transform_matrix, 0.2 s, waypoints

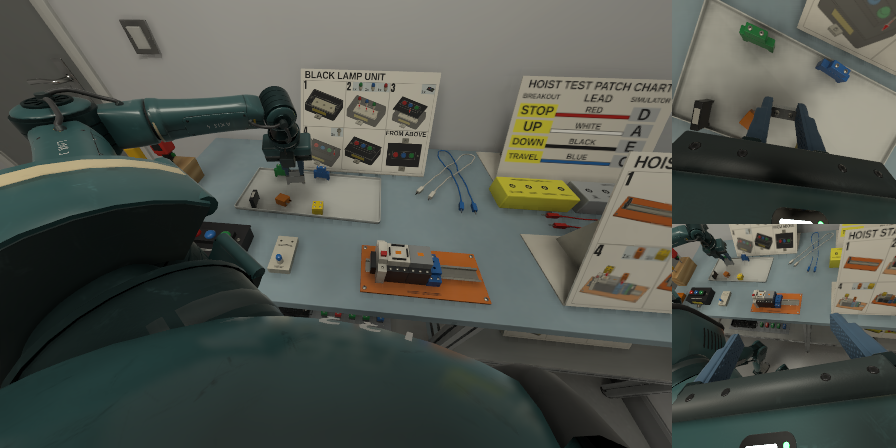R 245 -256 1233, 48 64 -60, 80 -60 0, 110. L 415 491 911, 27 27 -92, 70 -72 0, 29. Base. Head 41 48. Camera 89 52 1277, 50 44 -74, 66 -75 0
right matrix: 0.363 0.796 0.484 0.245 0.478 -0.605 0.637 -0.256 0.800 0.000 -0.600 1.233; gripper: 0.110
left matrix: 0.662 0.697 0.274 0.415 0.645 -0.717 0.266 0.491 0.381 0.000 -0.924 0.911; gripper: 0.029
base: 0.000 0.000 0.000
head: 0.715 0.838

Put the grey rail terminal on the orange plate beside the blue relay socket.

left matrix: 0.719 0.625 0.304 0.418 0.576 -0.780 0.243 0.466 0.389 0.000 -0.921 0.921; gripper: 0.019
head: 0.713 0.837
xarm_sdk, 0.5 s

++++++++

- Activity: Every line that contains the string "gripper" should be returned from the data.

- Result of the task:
right matrix: 0.363 0.796 0.484 0.245 0.478 -0.605 0.637 -0.256 0.800 0.000 -0.600 1.233; gripper: 0.110
left matrix: 0.662 0.697 0.274 0.415 0.645 -0.717 0.266 0.491 0.381 0.000 -0.924 0.911; gripper: 0.029
left matrix: 0.719 0.625 0.304 0.418 0.576 -0.780 0.243 0.466 0.389 0.000 -0.921 0.921; gripper: 0.019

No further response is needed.